Di sisi lain, sejak 1962, hampir ¾ undang-undang dasar (UUD) di seluruh dunia menetapkan ketentuan hak dan tanggungjawab lingkungan hidup yang sehat, bersih dan aman, dan memasukkan hak-hak konstitusional lingkungan ke dalam undang-undang (UU), regulasi, dan peraturan daerah.
Awal abad 21, kita baca data 360 pengadilan dan tribunal lingkungan pada 42 negara (Pring et al, 2010: 12) untuk menyelesaikan sangketa-sangketa lingkungan khususnya lahan, air, hutan, dan sumber daya alam di berbagai negara.
Namun, dua dekade awal abad 21 menunjukkan lonjakan kemerosotan daya-sangga lingkungan hidup, perubahan iklim, pemanasan global dan ledakan pertumbuhan penduduk. Tren degradasi lingkungan dan sustainabilitas lingkungan sangat menentukan masa depan lapangan kerja, kegiatan ekonomi, dan survival manusia di berbagai negara.
Kegiatan ekonomi dan lapangan kerja banyak negara bergantung pada ekstraksi sumber-sumber daya alam. Misalnya, kira-kira 10 persen produk domestik bruto (PDB) dari 40 negara, dipasok dari sumber daya alam (World Bank, 2017).
Tahun 2014, sekitar 1,2 miliar lapangan kerja atau 40 persen lapangan kerja dunia terserap pada industri-industri yang sangat bergantung pada ekstraksi sumber-sumber alam.
Dewasa ini, penduduk dunia menggunakan sumber daya dan memproduksi sampah 1,7 kali lebih besar dari kemampuan regenerasi dan daya-serap planet Bumi (Global Footprint Network, 2017). Demokrasi lamban antisipasi atau cegah berbagai krisis ini.
Roy Morrison merilis buku berjudul Ecological Democracy tahun 1995. Buku ini mengurai tren demokrasi-demokrasi lingkungan yang lahir dari masyarakat lingkungan-hidup (ecological society), misalnya sistem Mondragon Cooperative di Spanyol, Seikatsu Cooperative Clubs di Jepang, dan Coop Atlantic di Kanada.
Morrison membayangkan masyarakat-masyarakat ekologis di berbagai negara berpartisipasi dalam proses demokrasi. Targetnya ialah kontrol masyarakat pada koperasi, keuangan, transisi sistem energi, demiliterisasi, dan lain-lain. Dari sini bakal lahir benih dan embrio demokrasi-lingkungan.

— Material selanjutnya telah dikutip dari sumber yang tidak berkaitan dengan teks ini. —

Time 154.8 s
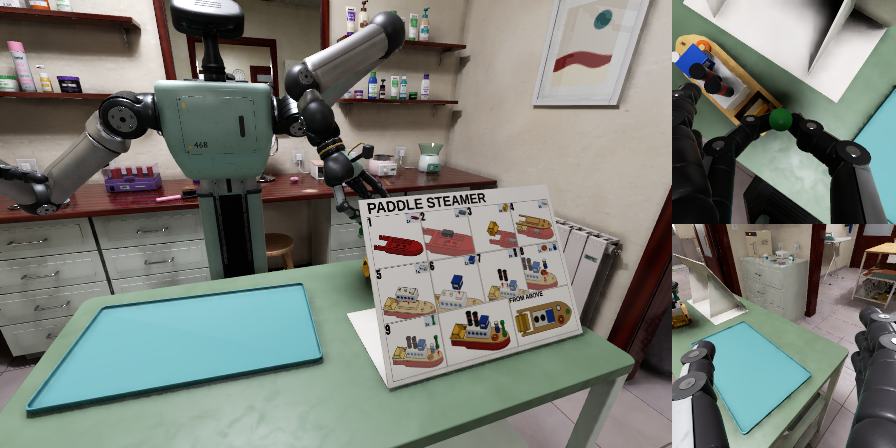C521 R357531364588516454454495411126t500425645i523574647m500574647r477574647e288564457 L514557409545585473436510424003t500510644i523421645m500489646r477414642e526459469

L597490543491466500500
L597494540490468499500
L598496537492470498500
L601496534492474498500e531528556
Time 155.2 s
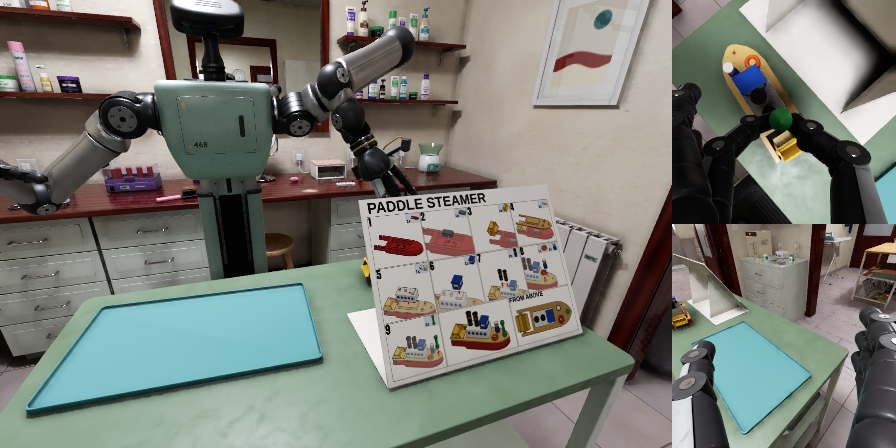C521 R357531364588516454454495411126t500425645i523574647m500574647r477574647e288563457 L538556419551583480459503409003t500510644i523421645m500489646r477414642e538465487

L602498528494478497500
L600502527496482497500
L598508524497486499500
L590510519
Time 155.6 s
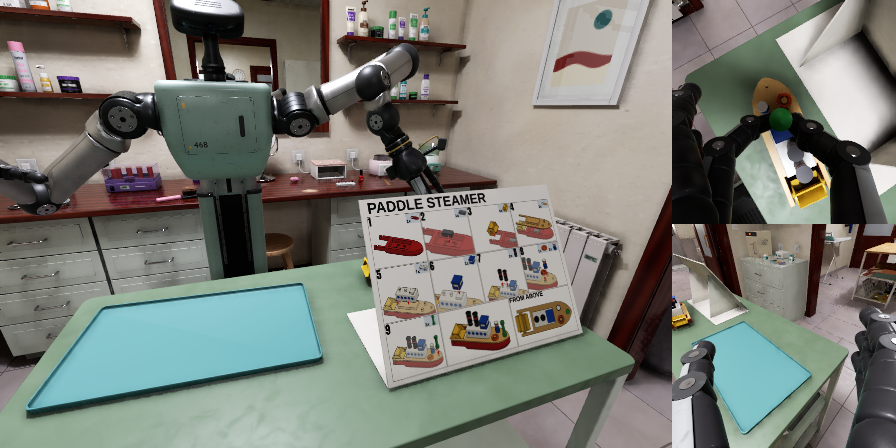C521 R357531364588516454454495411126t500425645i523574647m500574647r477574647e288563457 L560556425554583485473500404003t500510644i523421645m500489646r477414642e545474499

Profesor Randolph T Hester dari University of California, Berkeley (AS) merilis buku Design for Ecological Democracy tahun 2010. Hester tidak mendefinisi demokrasi-lingkungan, kecuali menyebut bahwa demokrasi-lingkungan adalah sinergi kekuatan ilmu-ilmu lingkungan-hidup dan demokrasi-partisipatif, misalnya tata-kelola lingkungan kota-kota.
Demokrasi mestinya memanfaatkan momentum revolusi hak-hak lingkungan rakyat awal abad 21 dan pertumbuhan sistem peradilan lingkungan (environmental courts and tribunals) pada berbagai negara.
Baca juga: Laporan Tahunan Komnas HAM, Demokrasi Indonesia Alami Kemunduran di Era Jokowi
Demokrasi lingkungan hanya dapat lahir-tumbuh ketika hak-hak dasar rakyat bidang lingkungan hidup diakui, dijamin, dan dilindung oleh hukum dan pemerintahan.
Romand Coles (2016) dalam bukunya Radical and Ecological Democracy in Neoliberal Times, menulis, “As neoliberal capitalism destroys democracy, commonwealth, and planetary ecology, the need for radically rethinking and generating transformative responses to these catastrophes is greater than ever.” Jadi, kapitalisme fosil dan ideologi neo-liberal merusak demokrasi, kemakmuran bersama, dan ekologi planet Bumi.
Kini banyak negara telah mengakui, menjamin, dan melindung hak lingkungan. Indonesia memasukkan hak dan tanggungjawab lingkungan ke dalam konstitusi.
Pasal 28H ayat (1) UUD 1945 menetapkan: “Setiap orang berhak hidup sejahtera lahir dan batin, bertempat tinggal, dan mendapatkan lingkungan hidup yang baik dan sehat serta berhak memperoleh pelayanan kesehatan.”
Pasal 33 ayat (4) UUD 1945 menetapkan : “Perekonomian nasional diselenggarakan berdasar atas demokrasi ekonomi dengan prinsip kebersamaan, efisiensi berkeadilan, berkelanjutan, berwawasan lingkungan, kemandirian, serta dengan menjaga keseimbangan kemajuan dan kesatuan ekonomi nasional.”